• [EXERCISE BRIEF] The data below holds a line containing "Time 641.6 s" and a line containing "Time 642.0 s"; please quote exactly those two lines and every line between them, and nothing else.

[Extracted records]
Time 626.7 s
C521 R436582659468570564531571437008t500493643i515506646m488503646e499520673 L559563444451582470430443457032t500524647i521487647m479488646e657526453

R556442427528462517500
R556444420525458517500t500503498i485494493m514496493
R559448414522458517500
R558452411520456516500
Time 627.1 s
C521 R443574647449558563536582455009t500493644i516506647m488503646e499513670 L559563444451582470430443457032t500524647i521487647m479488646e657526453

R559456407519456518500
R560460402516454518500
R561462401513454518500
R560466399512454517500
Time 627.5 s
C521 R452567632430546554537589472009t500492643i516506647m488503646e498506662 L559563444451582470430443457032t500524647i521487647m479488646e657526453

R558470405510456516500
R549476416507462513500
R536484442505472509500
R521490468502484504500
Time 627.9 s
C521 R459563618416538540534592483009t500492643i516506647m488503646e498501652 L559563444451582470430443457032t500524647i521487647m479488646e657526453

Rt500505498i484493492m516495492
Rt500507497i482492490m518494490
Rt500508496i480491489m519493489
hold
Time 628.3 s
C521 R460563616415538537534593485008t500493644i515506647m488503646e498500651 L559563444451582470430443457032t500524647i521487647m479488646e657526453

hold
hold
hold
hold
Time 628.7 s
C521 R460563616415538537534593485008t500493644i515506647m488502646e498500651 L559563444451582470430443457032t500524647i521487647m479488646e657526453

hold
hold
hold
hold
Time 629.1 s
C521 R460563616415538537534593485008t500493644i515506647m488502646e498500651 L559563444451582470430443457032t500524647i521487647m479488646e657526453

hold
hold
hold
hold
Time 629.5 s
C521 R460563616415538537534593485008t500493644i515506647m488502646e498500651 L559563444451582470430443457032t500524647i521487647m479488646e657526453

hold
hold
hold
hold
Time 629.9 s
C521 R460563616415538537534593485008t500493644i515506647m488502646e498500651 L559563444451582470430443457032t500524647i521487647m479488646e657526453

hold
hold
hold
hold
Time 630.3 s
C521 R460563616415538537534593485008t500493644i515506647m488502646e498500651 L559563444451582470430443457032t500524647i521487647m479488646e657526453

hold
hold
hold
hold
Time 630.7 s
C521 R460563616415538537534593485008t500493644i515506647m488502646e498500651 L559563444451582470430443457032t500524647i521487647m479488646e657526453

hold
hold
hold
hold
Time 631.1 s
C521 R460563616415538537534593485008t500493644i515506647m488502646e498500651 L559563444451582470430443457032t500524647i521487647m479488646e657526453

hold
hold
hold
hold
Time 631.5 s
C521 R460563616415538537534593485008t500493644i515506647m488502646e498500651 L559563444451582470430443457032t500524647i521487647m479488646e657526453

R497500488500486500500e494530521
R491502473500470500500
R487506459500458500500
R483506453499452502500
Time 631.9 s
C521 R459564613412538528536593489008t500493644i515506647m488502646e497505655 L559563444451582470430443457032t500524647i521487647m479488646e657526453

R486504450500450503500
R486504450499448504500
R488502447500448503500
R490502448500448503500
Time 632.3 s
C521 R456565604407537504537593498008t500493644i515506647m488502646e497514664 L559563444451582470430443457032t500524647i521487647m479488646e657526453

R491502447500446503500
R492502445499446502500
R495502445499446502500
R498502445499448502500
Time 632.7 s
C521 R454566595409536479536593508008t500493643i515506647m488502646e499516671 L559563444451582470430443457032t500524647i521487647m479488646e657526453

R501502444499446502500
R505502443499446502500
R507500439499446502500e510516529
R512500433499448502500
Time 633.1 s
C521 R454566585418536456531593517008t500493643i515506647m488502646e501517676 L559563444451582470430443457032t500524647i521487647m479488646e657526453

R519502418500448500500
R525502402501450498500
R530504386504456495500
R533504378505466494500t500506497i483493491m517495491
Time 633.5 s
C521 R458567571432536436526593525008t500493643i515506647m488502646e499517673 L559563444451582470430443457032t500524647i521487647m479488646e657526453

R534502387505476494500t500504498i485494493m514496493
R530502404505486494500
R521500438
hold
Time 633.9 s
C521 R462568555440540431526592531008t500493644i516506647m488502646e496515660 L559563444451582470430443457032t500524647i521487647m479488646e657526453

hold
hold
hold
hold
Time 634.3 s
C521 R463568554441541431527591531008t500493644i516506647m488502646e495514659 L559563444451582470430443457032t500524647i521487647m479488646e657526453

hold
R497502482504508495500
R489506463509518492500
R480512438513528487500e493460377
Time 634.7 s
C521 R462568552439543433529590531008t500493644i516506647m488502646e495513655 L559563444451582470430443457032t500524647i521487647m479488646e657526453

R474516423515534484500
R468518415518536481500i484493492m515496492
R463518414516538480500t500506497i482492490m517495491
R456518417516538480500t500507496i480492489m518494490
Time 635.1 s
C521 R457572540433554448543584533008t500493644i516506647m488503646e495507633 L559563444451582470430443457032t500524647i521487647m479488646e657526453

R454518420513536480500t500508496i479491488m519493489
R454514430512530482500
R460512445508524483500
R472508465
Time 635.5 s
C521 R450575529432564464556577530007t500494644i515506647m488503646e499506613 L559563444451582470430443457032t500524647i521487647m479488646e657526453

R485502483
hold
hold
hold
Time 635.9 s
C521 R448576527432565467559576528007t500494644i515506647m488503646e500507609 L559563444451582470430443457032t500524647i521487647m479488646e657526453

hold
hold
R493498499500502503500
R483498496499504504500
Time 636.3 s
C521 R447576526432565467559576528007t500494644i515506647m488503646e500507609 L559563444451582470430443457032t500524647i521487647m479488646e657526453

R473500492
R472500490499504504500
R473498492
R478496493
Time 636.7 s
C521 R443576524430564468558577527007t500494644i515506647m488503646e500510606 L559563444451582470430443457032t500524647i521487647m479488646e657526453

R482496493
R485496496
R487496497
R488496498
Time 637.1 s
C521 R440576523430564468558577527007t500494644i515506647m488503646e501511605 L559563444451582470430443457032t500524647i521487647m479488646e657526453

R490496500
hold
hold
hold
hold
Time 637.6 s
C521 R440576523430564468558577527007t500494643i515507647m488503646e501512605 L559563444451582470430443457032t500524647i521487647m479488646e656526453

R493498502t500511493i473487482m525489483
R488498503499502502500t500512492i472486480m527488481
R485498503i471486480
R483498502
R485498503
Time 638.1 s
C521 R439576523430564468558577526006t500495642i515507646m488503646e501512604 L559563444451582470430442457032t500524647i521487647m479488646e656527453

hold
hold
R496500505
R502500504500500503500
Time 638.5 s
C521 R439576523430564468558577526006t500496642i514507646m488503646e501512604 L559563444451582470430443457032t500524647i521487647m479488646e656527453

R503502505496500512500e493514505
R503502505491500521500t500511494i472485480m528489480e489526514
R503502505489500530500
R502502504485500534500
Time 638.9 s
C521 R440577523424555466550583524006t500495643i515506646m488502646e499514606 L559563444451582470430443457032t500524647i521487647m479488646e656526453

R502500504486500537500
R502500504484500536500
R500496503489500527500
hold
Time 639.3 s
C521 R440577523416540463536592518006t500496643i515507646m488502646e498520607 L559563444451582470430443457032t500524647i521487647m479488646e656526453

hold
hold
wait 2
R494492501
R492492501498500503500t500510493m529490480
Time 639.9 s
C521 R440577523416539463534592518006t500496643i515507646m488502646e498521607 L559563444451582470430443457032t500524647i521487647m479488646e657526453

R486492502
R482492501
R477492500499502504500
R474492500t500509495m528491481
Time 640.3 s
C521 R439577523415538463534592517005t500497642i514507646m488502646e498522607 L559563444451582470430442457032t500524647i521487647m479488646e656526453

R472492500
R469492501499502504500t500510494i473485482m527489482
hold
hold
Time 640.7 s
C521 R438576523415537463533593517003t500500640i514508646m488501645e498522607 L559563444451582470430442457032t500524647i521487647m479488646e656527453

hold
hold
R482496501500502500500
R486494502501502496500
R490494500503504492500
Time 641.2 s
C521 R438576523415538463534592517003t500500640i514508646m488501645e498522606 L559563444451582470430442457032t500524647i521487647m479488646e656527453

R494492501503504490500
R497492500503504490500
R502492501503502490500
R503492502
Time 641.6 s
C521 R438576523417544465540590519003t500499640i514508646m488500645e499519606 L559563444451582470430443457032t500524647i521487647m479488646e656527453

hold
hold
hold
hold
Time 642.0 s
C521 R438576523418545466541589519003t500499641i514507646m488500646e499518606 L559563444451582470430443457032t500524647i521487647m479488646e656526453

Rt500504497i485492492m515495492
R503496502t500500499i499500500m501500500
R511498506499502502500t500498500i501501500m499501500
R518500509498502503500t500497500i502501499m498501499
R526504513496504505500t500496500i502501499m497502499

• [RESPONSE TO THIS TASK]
Time 641.6 s
C521 R438576523417544465540590519003t500499640i514508646m488500645e499519606 L559563444451582470430443457032t500524647i521487647m479488646e656527453

hold
hold
hold
hold
Time 642.0 s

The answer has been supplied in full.